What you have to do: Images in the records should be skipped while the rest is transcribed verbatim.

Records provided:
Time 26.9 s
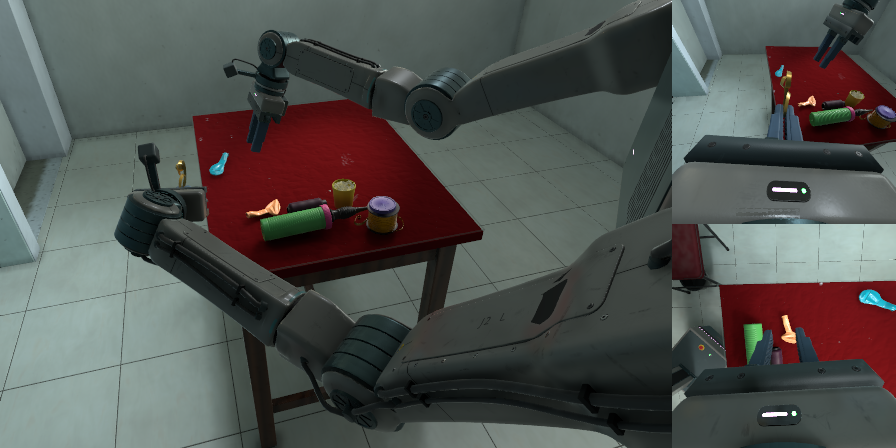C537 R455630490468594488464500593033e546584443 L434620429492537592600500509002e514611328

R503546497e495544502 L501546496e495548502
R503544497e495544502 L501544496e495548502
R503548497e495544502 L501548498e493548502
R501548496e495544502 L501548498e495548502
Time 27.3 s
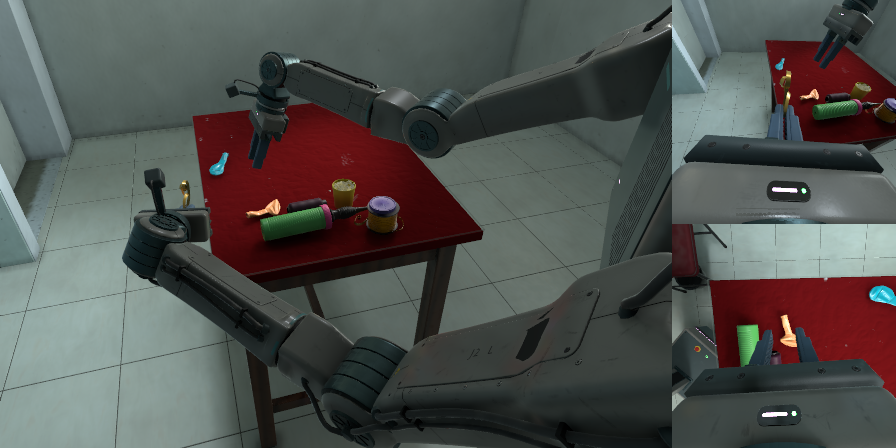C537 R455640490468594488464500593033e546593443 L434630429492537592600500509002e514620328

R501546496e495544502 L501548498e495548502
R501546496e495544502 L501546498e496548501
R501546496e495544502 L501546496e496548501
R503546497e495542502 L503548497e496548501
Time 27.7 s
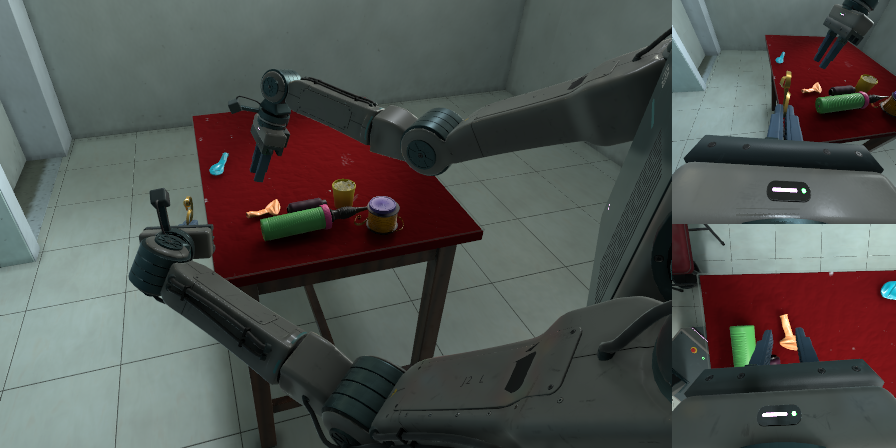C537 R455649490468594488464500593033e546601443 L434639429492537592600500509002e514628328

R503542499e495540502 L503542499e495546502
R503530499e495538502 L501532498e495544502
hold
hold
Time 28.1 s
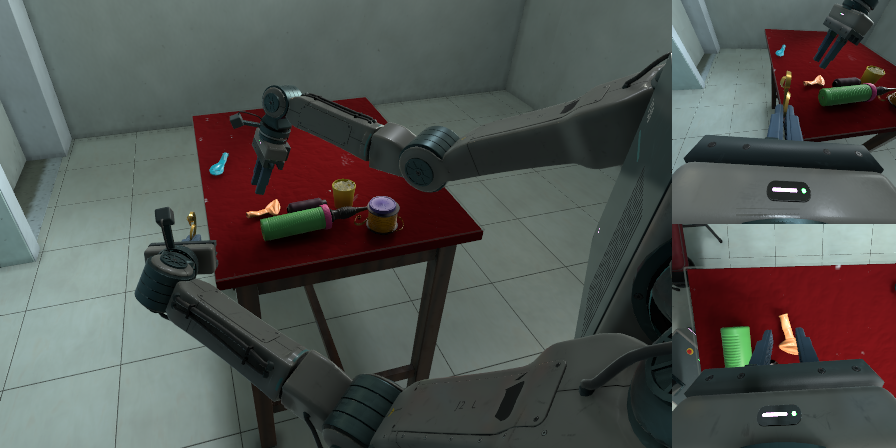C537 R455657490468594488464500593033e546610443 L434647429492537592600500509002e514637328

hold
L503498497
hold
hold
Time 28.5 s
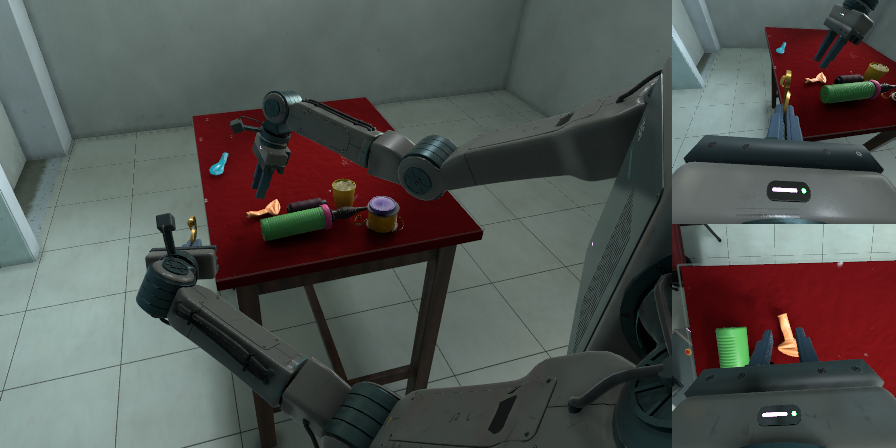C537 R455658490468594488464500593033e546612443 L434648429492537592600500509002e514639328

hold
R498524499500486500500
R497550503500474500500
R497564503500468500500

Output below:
Time 26.9 s
C537 R455630490468594488464500593033e546584443 L434620429492537592600500509002e514611328

R503546497e495544502 L501546496e495548502
R503544497e495544502 L501544496e495548502
R503548497e495544502 L501548498e493548502
R501548496e495544502 L501548498e495548502
Time 27.3 s
C537 R455640490468594488464500593033e546593443 L434630429492537592600500509002e514620328

R501546496e495544502 L501548498e495548502
R501546496e495544502 L501546498e496548501
R501546496e495544502 L501546496e496548501
R503546497e495542502 L503548497e496548501
Time 27.7 s
C537 R455649490468594488464500593033e546601443 L434639429492537592600500509002e514628328

R503542499e495540502 L503542499e495546502
R503530499e495538502 L501532498e495544502
hold
hold
Time 28.1 s
C537 R455657490468594488464500593033e546610443 L434647429492537592600500509002e514637328

hold
L503498497
hold
hold
Time 28.5 s
C537 R455658490468594488464500593033e546612443 L434648429492537592600500509002e514639328

hold
R498524499500486500500
R497550503500474500500
R497564503500468500500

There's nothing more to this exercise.